Topline results from Re-MIND, an observational retrospective study, demonstrated that the combination of tafasitamab with lenalidomide had a statistically significant and superior objective response rate compared with lenalidomide monotherapy in patients with relapsed/refractory diffuse large B-cell lymphoma who were not eligible for high-dose chemotherapy and stem cell transplant, announced MorphoSys AG, the manufacturer of tafasitamab, in a press release.
Pier Luigi Zinzani, MD, PhD
Pier Luigi Zinzani, MD, PhD
Topline results from Re-MIND, an observational retrospective study, demonstrated that the combination of tafasitamab (MOR208) with lenalidomide (Revlimid) had a statistically significant and superior objective response rate (ORR) compared with lenalidomide monotherapy in patients with relapsed/refractory diffuse large B-cell lymphoma (DLBCL) who were not eligible for high-dose chemotherapy and stem cell transplant, announced MorphoSys AG, the manufacturer of tafasitamab, in a press release.1
“I’m very excited about this real-world data approach of the Re-MIND trial to isolate a single-agent contribution of tafasitamab in combination with lenalidomide in a matched patient population in relapsed/refractory DLBCL,” said study investigator Pier Luigi Zinzani, MD, PhD, professor of Hematology and Head of the Lymphoma Group at the Institute of Hematology, in a statement. “This study further strengthens the synergistic effect of tafasitamab and lenalidomide, as already observed in the L-MIND trial.”

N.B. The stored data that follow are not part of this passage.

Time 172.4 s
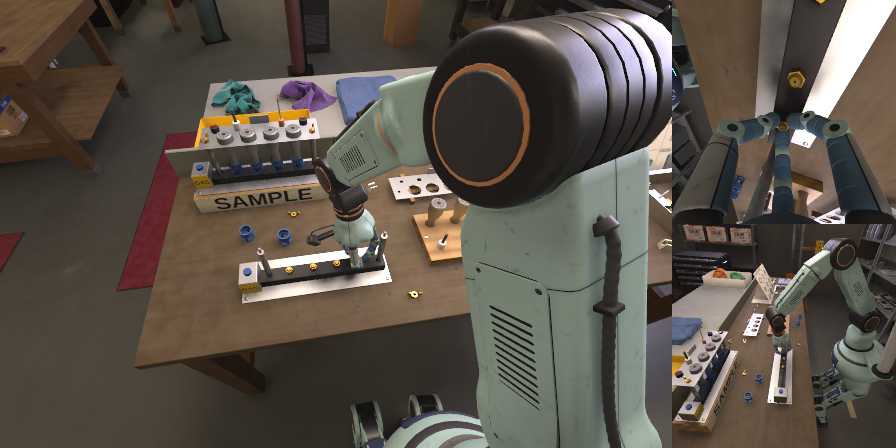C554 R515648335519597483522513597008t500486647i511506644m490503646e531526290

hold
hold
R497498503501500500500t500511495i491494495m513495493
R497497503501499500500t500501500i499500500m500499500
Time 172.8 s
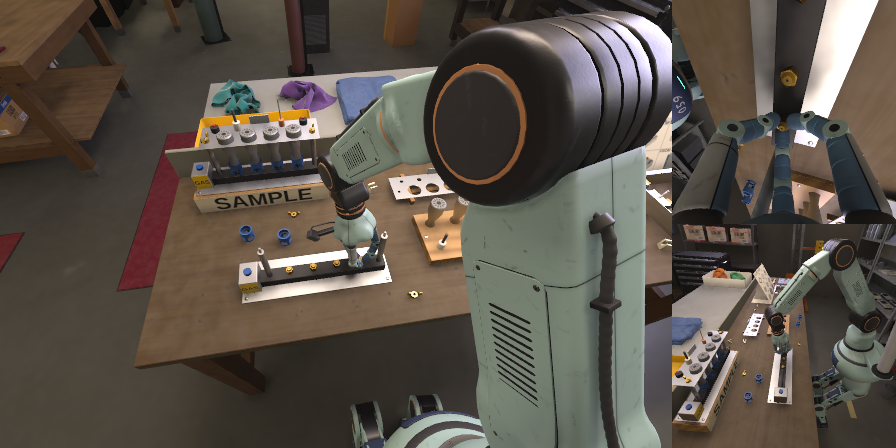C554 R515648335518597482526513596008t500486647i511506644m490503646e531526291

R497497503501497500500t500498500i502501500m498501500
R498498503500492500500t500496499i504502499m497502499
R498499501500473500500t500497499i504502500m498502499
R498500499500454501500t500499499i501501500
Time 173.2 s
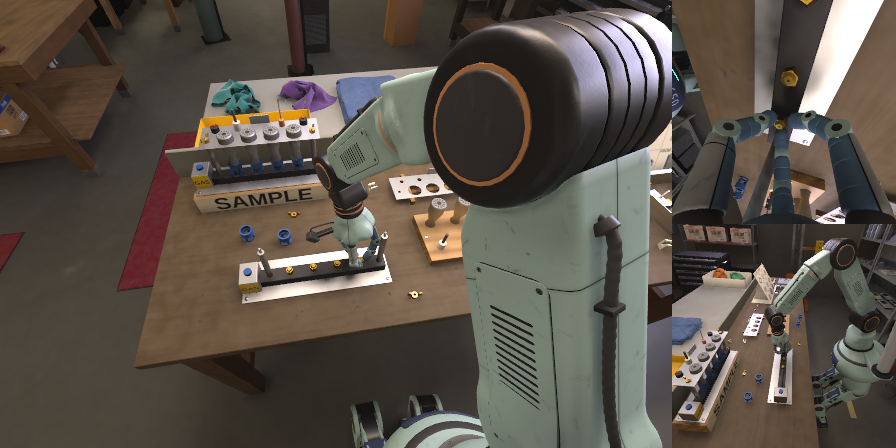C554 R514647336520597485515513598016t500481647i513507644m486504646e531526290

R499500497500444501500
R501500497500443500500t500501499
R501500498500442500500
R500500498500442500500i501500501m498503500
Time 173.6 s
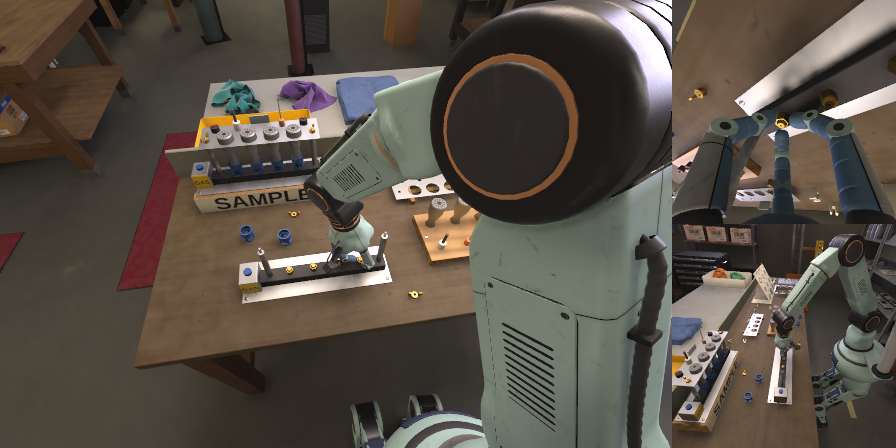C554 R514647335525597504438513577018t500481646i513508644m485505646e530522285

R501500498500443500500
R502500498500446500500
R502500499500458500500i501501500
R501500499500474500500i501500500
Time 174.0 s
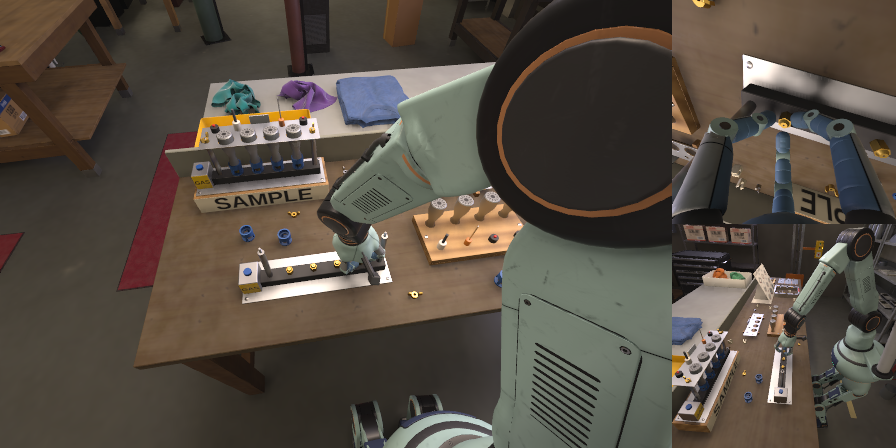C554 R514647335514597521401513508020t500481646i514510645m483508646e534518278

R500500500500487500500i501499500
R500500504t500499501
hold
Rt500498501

In the single-arm, open-label phase II L-MIND trial, 81 patients who had at least 1 to 3 prior lines of systemic treatment were treated with a combination of tafasitamab, a novel Fc-enhanced CD19-targeted antibody, plus lenalidomide. Tafasitamab was administered intravenously weekly at 12 mg/kg, and lenalidomide was given at 25 mg daily for 3 of the 4 weeks of each cycle for up to 12 cycles, or until disease progression or unacceptable toxicity.2
Efficacy data was collected from 490 patients with relapsed/refractory DLBCL who were transplant-ineligible and were treated with single-agent lenalidomide in the real-world setting for the Re-MIND study. Seventy-six patient from the trial were matched 1:1 to patients from the L-MIND trial based on baseline characteristics, such as relevant prognostic factors, laboratory characteristics, and patient demographics.1
The primary end point of Re-MIND was ORR. Secondary end points included complete response (CR) rate and overall survival (OS). The goal was to compare the effectiveness of lenalidomide monotherapy to the combination based on real-world efficacy outcomes.

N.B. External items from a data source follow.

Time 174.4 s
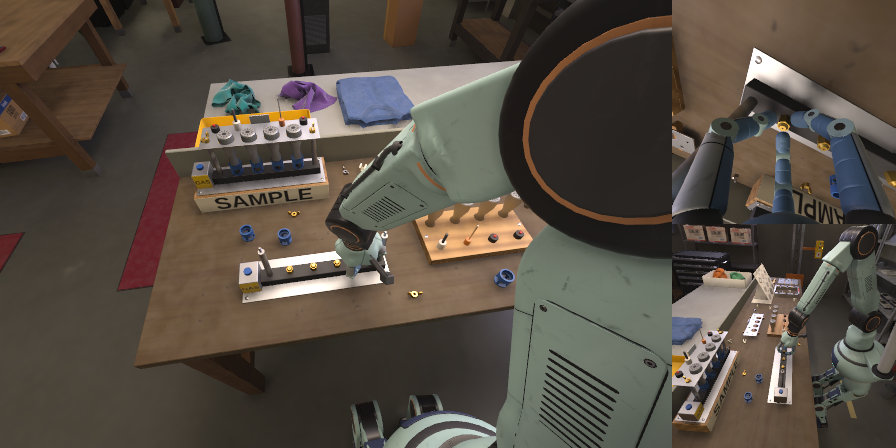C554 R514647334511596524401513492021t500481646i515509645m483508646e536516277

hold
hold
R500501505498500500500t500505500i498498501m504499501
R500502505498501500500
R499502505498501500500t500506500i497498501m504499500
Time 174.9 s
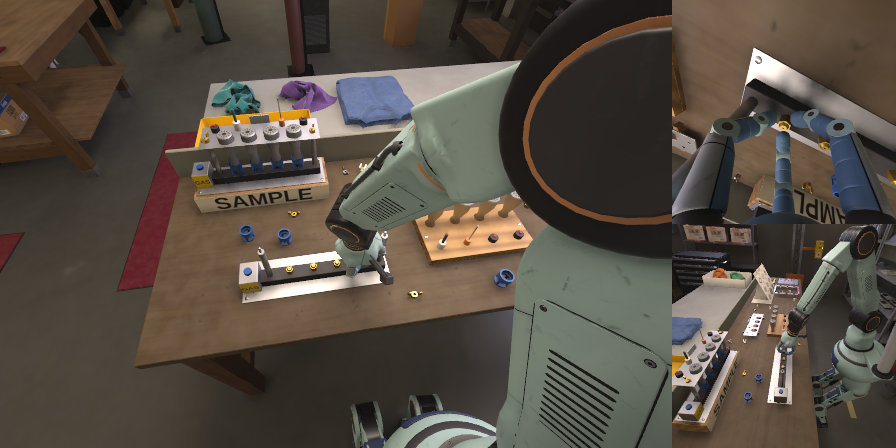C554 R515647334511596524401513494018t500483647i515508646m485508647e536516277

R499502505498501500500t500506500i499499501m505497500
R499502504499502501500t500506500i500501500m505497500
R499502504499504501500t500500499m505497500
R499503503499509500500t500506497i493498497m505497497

The ORR in patients that received the combination regimen was 67.1% (95% CI, 55.4%-77.5%) versus 34.2% (95% CI, 23.7%-46.0%) in those that received lenalidomide alone (P<.0001). The CR rates were 39.5% (95% CI, 28.4%-51.4%) and 11.8% (95% CI, 5.6%-21.3%; P<.0001) in the combination and monotherapy arms, respectively. The OS had not yet been reached in those treated with the combination, but the OS in those treated with lenalidomide alone was 9.3 months (HR, 0.47; 95% CI, 0.30-0.73; P<.0008).
Preliminary findings from the L-MIND trial, presented at the 2018 ASH Annual Meeting,3demonstrated an ORR of 58% with the combination. CRs were observed in 33% of the patients, while partial responses were observed in 25% of patients. The median progression-free survival was 16.2 months at a median follow-up of 1 year (95% CI, 6.3-not reached). Neither duration of response nor median OS were met at the time of data cutoff, but the 1-year OS rate was 73% (95% CI, 63%-85%).

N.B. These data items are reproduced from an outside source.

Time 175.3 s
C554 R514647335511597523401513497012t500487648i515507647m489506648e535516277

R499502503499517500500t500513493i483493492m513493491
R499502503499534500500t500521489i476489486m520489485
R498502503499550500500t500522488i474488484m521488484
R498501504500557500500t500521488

The most common treatment-emergent adverse events (TRAEs) of any grade included neutropenia (48%), thrombocytopenia (32%), anemia (31%), diarrhea (30%), pyrexia (22%), and asthenia (20%). The most common grade 3 or greater TRAEs were neutropenia (43%), thrombocytopenia (17%), and anemia (9%). Additionally, 42% of patients required a lenalidomide dose reduction.
"Encouraged by the results we achieved with the real-world data approach, we re-affirm our plans to pursue advancement of tafasitamab to market in combination with lenalidomide as a potential, chemo-free treatment option for patients with r/r DLBCL, subject to FDA approval,” Malte Peters, MD, chief development officer at MorphoSys AG, said in a press release. “The data announced today complement the previously published data of the single-arm L-MIND study.”
Rolling submission of a biologics license application has begun for the combination of tafasitamab plus lenalidomide with expected completion by the end of 2019, based on data from the L-MIND trial, according to MorphoSys.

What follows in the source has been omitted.